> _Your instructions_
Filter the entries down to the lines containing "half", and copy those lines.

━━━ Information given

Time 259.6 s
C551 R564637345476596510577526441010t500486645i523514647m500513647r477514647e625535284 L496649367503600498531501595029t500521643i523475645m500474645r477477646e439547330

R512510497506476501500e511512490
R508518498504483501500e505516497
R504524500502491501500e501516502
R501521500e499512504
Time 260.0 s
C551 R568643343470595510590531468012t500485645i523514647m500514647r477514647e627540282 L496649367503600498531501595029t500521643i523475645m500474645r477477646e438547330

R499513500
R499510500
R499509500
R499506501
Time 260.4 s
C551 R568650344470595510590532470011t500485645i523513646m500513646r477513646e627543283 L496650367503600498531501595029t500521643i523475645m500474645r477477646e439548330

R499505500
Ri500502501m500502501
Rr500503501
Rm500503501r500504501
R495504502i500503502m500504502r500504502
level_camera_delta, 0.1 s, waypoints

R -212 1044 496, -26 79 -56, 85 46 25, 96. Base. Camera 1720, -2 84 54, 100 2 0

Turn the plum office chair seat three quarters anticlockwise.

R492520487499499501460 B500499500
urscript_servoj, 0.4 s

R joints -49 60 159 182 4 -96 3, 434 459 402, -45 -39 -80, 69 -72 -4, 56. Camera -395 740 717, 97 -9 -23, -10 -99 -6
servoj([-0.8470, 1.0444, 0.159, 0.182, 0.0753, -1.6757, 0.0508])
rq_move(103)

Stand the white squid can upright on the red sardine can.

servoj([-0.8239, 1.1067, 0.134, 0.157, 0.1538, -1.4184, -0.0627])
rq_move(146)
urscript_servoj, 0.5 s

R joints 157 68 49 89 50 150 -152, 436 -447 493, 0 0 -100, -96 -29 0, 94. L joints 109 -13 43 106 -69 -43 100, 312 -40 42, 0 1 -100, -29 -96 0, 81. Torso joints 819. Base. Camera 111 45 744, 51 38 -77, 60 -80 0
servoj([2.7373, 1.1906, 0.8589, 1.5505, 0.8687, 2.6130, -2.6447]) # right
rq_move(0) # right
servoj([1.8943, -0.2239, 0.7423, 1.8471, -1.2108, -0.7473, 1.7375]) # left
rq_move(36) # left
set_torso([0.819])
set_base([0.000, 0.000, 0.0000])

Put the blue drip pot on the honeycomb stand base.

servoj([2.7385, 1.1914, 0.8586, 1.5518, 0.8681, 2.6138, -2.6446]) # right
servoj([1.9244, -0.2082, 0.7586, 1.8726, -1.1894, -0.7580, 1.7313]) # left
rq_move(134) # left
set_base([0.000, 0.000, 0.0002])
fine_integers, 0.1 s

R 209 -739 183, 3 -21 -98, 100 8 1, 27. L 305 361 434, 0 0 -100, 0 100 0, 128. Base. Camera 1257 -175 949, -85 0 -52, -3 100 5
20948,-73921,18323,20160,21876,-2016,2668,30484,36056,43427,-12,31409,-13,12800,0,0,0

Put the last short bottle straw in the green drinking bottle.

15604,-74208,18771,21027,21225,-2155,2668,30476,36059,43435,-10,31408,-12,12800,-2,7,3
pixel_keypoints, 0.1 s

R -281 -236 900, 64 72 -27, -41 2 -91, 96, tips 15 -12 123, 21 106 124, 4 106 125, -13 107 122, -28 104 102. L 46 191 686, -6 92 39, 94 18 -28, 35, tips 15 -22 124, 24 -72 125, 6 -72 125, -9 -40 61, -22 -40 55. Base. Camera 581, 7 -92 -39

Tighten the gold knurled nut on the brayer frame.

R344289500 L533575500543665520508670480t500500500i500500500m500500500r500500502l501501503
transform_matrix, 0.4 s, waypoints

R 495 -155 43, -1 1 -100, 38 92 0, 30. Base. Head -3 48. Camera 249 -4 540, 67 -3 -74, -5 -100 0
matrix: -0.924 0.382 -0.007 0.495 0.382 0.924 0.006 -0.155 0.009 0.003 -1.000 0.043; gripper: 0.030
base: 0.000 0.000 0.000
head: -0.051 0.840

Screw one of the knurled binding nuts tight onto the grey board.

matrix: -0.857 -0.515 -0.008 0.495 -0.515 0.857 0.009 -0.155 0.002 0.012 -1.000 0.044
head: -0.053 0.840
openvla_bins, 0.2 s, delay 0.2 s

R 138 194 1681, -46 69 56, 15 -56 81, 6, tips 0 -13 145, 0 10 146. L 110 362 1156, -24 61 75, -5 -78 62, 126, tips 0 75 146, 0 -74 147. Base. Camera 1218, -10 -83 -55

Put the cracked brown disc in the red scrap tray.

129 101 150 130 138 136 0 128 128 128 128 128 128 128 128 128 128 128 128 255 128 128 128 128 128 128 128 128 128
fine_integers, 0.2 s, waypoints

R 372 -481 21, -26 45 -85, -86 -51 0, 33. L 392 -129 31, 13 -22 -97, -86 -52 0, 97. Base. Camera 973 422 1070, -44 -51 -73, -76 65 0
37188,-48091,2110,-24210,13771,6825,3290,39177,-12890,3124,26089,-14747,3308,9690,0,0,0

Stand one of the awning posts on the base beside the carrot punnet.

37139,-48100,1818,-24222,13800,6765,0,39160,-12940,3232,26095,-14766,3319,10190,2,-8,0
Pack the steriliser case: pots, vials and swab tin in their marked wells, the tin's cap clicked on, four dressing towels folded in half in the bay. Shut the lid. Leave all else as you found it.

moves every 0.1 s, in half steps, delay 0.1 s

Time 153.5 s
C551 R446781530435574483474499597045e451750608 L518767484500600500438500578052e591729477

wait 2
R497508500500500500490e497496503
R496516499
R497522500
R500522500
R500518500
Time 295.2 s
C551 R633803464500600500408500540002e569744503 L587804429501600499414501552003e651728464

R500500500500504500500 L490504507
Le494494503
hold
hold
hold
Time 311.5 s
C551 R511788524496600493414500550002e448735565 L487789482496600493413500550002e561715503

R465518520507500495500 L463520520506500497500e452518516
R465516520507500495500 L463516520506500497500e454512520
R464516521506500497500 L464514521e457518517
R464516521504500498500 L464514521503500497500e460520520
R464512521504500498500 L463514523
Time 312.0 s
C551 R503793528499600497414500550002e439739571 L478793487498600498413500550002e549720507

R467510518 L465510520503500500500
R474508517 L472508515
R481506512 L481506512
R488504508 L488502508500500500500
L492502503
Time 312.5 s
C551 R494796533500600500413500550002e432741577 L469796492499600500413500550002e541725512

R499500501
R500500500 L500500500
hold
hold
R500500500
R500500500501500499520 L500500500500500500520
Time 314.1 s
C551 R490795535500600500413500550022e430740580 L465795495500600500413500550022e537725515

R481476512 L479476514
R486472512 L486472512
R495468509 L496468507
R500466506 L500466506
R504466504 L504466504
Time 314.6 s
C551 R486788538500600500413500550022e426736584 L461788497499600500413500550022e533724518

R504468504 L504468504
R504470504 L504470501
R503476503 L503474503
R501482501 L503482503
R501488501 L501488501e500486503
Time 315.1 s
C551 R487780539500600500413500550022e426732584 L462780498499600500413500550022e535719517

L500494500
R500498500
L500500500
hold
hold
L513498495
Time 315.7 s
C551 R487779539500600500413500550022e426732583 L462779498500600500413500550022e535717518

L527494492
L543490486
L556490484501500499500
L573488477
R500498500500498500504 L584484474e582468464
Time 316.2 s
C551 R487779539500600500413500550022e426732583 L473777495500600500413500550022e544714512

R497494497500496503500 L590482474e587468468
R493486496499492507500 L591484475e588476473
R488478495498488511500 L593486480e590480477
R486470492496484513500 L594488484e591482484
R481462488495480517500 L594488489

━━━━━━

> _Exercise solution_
Pack the steriliser case: pots, vials and swab tin in their marked wells, the tin's cap clicked on, four dressing towels folded in half in the bay. Shut the lid. Leave all else as you found it.
moves every 0.1 s, in half steps, delay 0.1 s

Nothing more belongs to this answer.